As computers are fast and accurate at computing things, they are usually programmed to solve this type of problem using laws of probability. It tries to compute a decision tree with an estimated loss for each node and then opts for the node that minimizes the loss. It may find out that running over the old man minimizes loss and attempts to do that. Some benevolent programmers might decide to kill the driver but none of the pedestrians. It all sounds very utilitarian in principle, but you will probably not buy such a car.
The odds of a trolley problem scenario are extremely low, particularly when all vehicles will be driverless. There is no point in letting so many lives be lost in fatal vehicle accidents just because of this remote possibility of ending up in a trolley problem. Stories portrayed in science fiction and movies swayed some people’s opinions against computers and robots with decision-making abilities. But like COVID vaccines, the rewards outweigh the risks for autonomous vehicles.

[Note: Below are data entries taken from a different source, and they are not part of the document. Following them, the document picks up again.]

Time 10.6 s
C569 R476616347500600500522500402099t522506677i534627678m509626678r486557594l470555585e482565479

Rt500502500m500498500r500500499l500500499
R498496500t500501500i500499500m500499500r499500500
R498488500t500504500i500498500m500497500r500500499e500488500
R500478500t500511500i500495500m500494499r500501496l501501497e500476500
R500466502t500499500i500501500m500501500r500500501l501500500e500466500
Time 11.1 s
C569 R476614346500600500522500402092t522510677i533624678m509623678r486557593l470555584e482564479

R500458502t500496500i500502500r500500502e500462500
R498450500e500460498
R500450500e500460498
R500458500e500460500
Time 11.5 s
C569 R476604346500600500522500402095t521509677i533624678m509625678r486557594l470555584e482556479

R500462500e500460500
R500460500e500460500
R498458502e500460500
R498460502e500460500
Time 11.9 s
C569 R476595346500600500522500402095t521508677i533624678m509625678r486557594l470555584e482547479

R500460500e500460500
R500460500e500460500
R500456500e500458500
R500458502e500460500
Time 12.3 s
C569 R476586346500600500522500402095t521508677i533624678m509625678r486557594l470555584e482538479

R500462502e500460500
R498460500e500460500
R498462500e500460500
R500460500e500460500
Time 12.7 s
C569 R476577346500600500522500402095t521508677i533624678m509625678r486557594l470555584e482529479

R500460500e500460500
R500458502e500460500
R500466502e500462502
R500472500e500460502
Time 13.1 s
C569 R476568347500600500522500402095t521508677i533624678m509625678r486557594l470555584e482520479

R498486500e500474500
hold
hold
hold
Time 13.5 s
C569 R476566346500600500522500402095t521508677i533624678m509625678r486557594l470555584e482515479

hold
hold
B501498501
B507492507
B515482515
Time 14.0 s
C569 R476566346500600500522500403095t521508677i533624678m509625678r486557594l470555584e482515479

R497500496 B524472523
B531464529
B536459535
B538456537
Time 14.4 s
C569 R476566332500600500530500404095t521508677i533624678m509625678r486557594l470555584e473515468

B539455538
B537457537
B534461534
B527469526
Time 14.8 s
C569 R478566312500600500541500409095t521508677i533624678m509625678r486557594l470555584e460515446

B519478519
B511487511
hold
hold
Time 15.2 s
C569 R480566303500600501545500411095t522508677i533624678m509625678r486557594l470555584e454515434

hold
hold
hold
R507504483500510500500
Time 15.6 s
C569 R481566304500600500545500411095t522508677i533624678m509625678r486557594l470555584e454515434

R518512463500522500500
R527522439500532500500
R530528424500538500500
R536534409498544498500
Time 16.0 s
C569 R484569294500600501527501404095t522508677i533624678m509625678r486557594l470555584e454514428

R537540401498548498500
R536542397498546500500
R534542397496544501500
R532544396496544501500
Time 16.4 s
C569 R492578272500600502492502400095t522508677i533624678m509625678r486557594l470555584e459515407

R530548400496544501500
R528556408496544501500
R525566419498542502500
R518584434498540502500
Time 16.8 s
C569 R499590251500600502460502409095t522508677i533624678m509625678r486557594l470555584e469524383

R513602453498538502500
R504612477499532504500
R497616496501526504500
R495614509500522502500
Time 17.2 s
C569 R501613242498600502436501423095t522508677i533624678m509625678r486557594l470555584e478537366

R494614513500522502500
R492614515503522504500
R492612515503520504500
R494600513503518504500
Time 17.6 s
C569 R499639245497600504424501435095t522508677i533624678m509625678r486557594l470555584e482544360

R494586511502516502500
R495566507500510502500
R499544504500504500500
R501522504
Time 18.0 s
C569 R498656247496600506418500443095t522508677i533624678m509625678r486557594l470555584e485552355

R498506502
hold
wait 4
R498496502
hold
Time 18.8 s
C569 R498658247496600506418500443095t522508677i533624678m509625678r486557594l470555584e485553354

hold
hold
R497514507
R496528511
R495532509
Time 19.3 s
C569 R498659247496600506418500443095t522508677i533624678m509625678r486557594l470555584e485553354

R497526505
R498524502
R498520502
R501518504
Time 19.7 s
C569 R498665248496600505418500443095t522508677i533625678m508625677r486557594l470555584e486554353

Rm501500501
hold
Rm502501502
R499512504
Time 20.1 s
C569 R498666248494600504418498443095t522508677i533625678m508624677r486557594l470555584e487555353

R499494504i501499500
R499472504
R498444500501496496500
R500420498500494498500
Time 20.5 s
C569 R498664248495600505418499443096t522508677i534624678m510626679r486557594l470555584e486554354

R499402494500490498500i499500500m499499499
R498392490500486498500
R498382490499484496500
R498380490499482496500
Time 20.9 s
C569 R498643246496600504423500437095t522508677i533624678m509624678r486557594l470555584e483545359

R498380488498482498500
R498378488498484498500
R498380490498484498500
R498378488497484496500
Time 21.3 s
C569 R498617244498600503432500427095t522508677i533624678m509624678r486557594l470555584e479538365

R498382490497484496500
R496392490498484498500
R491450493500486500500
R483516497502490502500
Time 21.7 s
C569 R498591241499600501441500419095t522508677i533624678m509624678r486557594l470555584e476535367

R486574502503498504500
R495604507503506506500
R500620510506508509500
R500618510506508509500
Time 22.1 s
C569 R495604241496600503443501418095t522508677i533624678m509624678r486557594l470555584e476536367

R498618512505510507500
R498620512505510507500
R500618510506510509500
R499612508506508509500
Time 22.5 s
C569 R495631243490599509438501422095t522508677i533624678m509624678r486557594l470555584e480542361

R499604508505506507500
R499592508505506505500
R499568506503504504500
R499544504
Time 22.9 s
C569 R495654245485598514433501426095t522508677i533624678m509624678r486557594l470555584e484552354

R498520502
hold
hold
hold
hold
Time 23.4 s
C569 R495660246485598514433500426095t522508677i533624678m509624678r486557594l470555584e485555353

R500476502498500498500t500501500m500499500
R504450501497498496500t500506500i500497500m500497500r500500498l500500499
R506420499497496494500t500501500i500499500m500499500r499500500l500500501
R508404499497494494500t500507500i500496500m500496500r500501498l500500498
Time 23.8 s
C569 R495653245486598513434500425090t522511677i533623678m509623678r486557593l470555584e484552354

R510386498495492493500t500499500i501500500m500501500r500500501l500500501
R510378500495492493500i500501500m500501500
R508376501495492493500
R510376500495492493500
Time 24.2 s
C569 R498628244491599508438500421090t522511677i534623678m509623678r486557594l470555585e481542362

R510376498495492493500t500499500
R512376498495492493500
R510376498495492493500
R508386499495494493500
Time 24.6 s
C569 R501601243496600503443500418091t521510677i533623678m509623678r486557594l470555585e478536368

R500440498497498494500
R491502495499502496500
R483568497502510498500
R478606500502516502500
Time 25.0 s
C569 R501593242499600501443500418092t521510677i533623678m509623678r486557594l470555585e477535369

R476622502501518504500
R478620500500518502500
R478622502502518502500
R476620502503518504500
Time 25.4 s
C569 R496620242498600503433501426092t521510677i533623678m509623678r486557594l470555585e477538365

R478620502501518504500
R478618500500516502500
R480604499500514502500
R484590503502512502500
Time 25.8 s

Commercial trucking is expensive in the United States due to high driver wages and regulations on how long a driver can operate without a break. This incentivized some companies to invest in autonomous trucking. It will probably take a strike from truck drivers like elevator operators in New York to show people that autonomous trucking is safer and cheaper than human truck drivers. There are about two million professional drivers in the United States, and all these jobs may be lost. But, making and maintaining these fleets of autonomous vehicles, there will be a huge need for programmers, engineers and a variety of new professions which do not even exist today. There is no way to ignore the economic importance of this future possibility.